Relatividade geral e determinismo
Matematicamente, buracos negros são soluções das equações propostas pelo físico de origem alemã Albert Einstein (1879-1955) em sua teoria da relatividade geral, de 1915. Fisicamente, eles são objetos astrofísicos dos quais nada (nem mesmo a luz) pode escapar.
Mas o que acontece dentro de um buraco negro? Se ele tem carga elétrica e/ou está em rotação, ele possui uma região interior onde as equações de Einstein não são determinísticas. Isto é, se um(a) observador(a) pudesse entrar nessa região dentro de um buraco negro, ele(a) não poderia explicar cientificamente a evolução de sistemas físicos que ele(a) estaria observando.

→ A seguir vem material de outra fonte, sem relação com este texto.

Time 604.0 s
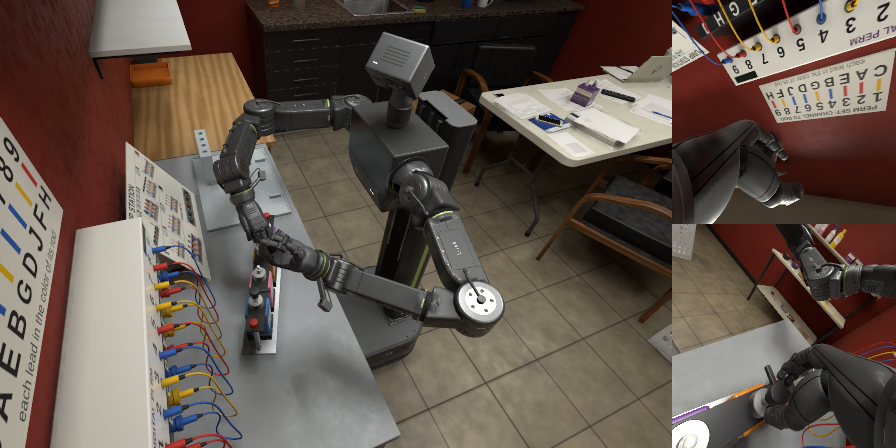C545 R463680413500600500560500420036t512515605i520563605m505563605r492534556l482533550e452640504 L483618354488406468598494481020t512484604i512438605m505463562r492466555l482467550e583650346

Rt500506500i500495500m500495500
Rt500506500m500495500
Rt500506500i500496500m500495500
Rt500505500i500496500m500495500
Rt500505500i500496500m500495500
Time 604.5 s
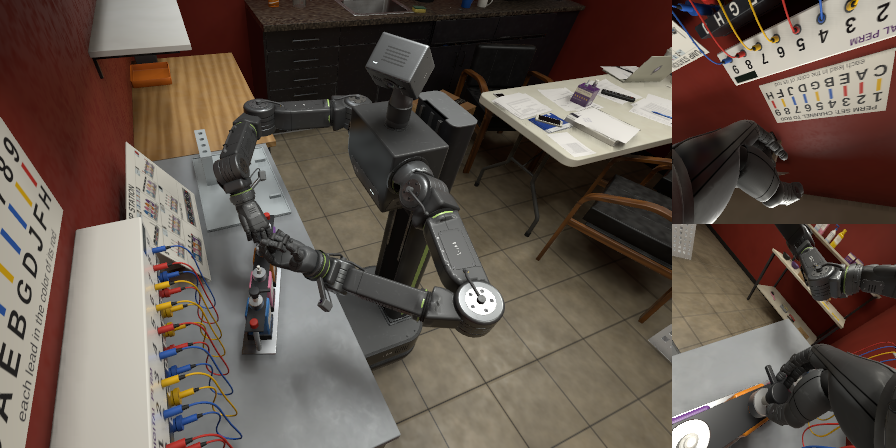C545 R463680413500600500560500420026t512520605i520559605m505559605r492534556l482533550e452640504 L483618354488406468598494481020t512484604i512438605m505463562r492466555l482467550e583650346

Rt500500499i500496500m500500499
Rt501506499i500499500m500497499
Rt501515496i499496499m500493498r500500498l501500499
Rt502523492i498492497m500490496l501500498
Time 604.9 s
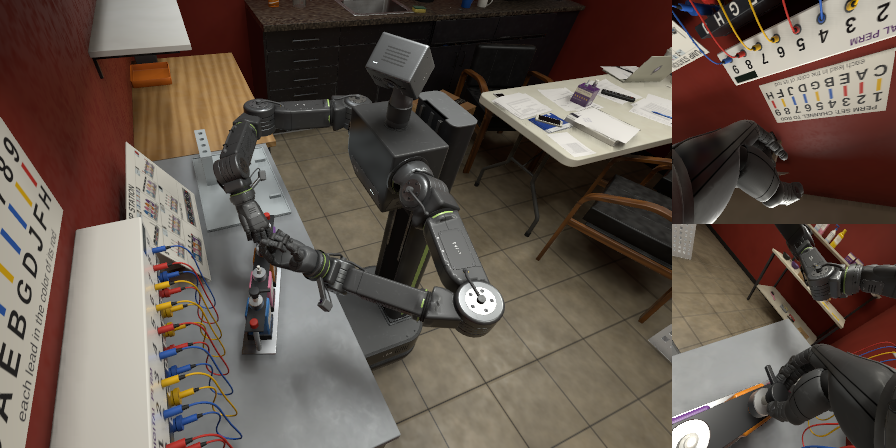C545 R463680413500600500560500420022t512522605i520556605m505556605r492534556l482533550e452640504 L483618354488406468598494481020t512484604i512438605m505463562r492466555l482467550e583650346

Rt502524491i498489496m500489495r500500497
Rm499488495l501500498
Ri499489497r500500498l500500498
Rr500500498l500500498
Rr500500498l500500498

Em princípio, essa falha no determinismo é um problema, pois, na prática, podemos prever o futuro de um sistema físico ‒ supondo que conhecêssemos tudo sobre o estado desse sistema em um dado instante. Porém, estes devoradores de luz e matéria não existem isolados no universo ‒ ao redor deles, há, por exemplo, campos de matéria, como luz (campo eletromagnético), ondas gravitacionais (campo gravitacional) etc.
Portanto, a questão realmente importante é se, na presença desses campos, os buracos negros continuam tendo essa região não determinística dentro deles. Ou se, pelo contrário, esses campos de matéria são suficientemente fortes para ‘despedaçar’ essa região, de forma que o determinismo esteja assegurado mesmo no interior desses objetos astrofísicos.
Censura cósmica
O matemático britânico Roger Penrose, da Universidade de Oxford (Reino Unido), formulou a famosa hipótese da ‘censura cósmica’. Segundo a versão fraca dessa hipótese, de 1969, as equações de Einstein não permitem que a natureza tenha regiões não determinísticas, a menos que elas estejam dentro de um buraco negro. Assim, nós ‒ que somos observadores externos aos buracos negros ‒ não conseguiríamos observar os efeitos dessas regiões, mesmo que elas existissem.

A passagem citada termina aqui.